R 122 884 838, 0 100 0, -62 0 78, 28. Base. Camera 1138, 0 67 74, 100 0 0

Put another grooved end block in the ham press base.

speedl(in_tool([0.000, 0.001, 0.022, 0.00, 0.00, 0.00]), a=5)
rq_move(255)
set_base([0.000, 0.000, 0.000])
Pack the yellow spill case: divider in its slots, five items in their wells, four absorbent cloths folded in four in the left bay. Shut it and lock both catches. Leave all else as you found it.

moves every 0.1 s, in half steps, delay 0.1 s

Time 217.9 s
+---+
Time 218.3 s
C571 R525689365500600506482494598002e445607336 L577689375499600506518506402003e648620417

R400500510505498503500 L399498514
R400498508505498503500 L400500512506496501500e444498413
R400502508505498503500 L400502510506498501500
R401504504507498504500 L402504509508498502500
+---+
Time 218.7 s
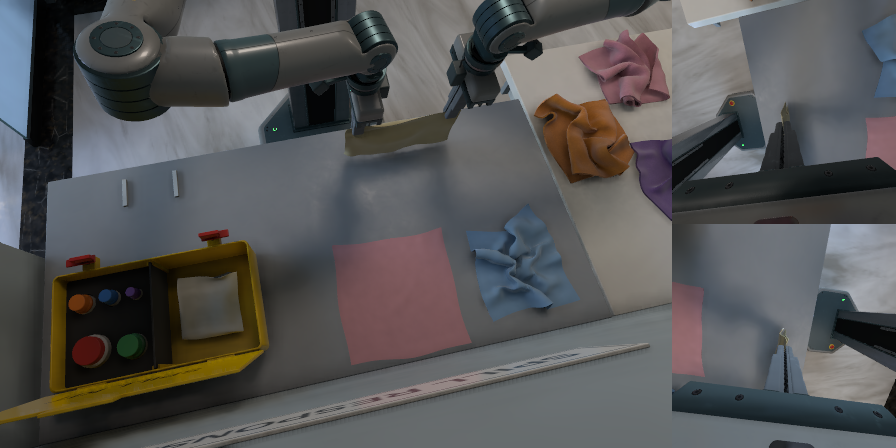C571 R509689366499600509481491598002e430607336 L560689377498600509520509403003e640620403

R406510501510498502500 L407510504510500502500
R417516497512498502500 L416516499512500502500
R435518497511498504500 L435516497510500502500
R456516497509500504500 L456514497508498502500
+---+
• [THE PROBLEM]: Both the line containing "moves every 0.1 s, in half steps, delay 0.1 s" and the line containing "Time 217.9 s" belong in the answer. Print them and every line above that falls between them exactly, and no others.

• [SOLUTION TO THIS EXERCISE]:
moves every 0.1 s, in half steps, delay 0.1 s

Time 217.9 s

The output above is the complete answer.